The first set is the toughest... causing the dominoes to fall with instinctive precision. This is what I did; this is what I was meant to do.
Legs get the tail end of my attention since my rendezvous with the men in white wielding scalpels nearly a year ago (you said it, time flies... like a rock). They’re due (the legs, not the doctors) for their five sets of twenty reps of leg presses supersetted with standing calf raises. No, not squats, but they’ll do... hobbling beggars can’t be choosy. Still, I work hard and the movements feel good and they knock me out. I’ll hit extensions and curls in two or three days to keep the pins tight and conditioned. No, not squats, but yada yada...
Laboring through my supersets it becomes noticeable my entire back needs powerful action (it feels hollow) and my arms are yearning to tug (their pet activity). Seated lat rows supersetted with straight arm pullovers solves that problem and satisfies that need: five supersets of 10, 8 and 6 reps, increasing the weight as I go. Lower back, mid back, lat width and length, and biceps and core muscles are blasted.

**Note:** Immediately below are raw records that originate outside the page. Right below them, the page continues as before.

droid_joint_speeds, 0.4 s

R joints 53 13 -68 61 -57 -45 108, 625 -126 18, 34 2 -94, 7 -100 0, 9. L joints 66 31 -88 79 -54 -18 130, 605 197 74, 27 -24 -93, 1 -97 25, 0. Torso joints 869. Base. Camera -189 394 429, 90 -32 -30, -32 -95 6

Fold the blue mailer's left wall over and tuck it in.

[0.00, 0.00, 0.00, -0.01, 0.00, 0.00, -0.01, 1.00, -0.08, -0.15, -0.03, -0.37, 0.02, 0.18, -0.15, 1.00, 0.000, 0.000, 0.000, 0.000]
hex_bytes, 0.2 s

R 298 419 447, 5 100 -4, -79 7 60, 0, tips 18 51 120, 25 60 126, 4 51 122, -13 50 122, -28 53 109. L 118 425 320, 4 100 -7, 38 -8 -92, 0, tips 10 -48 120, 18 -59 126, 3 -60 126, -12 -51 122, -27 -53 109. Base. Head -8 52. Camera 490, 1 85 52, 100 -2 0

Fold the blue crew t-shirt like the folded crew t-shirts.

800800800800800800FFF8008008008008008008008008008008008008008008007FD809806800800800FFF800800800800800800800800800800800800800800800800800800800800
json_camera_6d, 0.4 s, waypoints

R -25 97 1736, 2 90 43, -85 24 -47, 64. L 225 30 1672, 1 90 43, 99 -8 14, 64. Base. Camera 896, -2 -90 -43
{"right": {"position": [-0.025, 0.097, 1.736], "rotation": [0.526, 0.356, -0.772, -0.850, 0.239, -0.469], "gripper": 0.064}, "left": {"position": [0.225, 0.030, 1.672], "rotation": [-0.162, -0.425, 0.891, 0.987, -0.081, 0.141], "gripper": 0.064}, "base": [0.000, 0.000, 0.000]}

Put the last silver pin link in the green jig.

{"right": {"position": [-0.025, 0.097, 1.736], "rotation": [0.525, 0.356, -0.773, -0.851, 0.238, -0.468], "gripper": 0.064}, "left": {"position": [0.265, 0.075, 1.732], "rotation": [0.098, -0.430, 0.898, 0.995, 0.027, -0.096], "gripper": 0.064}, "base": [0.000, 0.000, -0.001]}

Hmmm. Thinking. I could use some pec work, but prefer to do some deltoid work, as long as it’s not pressing. Pressing is for the birds at this particular moment. I have come to enjoy and appreciate the one-arm lateral raise to the side while grasping a stabilizing upright. Battle wounds prevent standard sidearm laterals, yet one side at a time enables the needed body positioning and focus and finesse to accomplish the favorite musclebuilding deed. Five sets at 10, 8 and 6 reps. At 65 I want capped deltoids. Call me crazy.
Three sets of 35 standing rope tucks a la draper (for gut and such) and I’m outta there. Drank my Bomber Blend in the jet on the way home... Yum... I could feel myself growing.
Adios, farewell, see ya later and sayonara.